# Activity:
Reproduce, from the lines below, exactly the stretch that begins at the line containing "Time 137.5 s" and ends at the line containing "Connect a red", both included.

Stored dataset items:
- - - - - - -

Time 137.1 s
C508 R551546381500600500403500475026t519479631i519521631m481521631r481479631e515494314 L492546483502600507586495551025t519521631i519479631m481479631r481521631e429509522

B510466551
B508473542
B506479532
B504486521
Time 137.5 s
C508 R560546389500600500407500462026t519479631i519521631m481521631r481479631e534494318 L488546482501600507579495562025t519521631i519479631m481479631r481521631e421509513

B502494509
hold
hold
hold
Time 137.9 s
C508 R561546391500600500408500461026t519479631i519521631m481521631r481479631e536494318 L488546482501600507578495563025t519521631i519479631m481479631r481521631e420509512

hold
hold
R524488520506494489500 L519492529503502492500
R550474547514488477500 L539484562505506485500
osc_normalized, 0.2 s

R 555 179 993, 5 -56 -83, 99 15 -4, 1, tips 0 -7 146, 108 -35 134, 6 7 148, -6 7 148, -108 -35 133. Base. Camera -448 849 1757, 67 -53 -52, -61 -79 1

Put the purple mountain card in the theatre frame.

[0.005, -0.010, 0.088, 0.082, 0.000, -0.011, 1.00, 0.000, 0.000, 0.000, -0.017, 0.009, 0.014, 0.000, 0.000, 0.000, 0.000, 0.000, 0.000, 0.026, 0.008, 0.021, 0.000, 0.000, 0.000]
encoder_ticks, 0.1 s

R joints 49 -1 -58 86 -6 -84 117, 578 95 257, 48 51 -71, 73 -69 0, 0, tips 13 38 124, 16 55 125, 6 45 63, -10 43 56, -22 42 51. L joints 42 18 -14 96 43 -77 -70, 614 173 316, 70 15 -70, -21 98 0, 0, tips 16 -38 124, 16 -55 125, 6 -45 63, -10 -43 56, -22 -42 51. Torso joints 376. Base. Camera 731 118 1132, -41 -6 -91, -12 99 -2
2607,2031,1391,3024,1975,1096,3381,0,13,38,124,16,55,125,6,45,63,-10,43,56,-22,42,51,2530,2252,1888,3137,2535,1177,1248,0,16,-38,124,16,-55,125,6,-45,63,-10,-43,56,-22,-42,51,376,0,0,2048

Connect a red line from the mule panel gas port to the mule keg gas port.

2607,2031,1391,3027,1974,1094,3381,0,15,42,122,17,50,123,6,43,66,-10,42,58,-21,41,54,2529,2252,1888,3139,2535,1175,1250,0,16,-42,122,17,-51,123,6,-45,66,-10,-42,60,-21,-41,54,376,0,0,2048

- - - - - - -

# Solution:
Time 137.5 s
C508 R560546389500600500407500462026t519479631i519521631m481521631r481479631e534494318 L488546482501600507579495562025t519521631i519479631m481479631r481521631e421509513

B502494509
hold
hold
hold
Time 137.9 s
C508 R561546391500600500408500461026t519479631i519521631m481521631r481479631e536494318 L488546482501600507578495563025t519521631i519479631m481479631r481521631e420509512

hold
hold
R524488520506494489500 L519492529503502492500
R550474547514488477500 L539484562505506485500
osc_normalized, 0.2 s

R 555 179 993, 5 -56 -83, 99 15 -4, 1, tips 0 -7 146, 108 -35 134, 6 7 148, -6 7 148, -108 -35 133. Base. Camera -448 849 1757, 67 -53 -52, -61 -79 1

Put the purple mountain card in the theatre frame.

[0.005, -0.010, 0.088, 0.082, 0.000, -0.011, 1.00, 0.000, 0.000, 0.000, -0.017, 0.009, 0.014, 0.000, 0.000, 0.000, 0.000, 0.000, 0.000, 0.026, 0.008, 0.021, 0.000, 0.000, 0.000]
encoder_ticks, 0.1 s

R joints 49 -1 -58 86 -6 -84 117, 578 95 257, 48 51 -71, 73 -69 0, 0, tips 13 38 124, 16 55 125, 6 45 63, -10 43 56, -22 42 51. L joints 42 18 -14 96 43 -77 -70, 614 173 316, 70 15 -70, -21 98 0, 0, tips 16 -38 124, 16 -55 125, 6 -45 63, -10 -43 56, -22 -42 51. Torso joints 376. Base. Camera 731 118 1132, -41 -6 -91, -12 99 -2
2607,2031,1391,3024,1975,1096,3381,0,13,38,124,16,55,125,6,45,63,-10,43,56,-22,42,51,2530,2252,1888,3137,2535,1177,1248,0,16,-38,124,16,-55,125,6,-45,63,-10,-43,56,-22,-42,51,376,0,0,2048

Connect a red line from the mule panel gas port to the mule keg gas port.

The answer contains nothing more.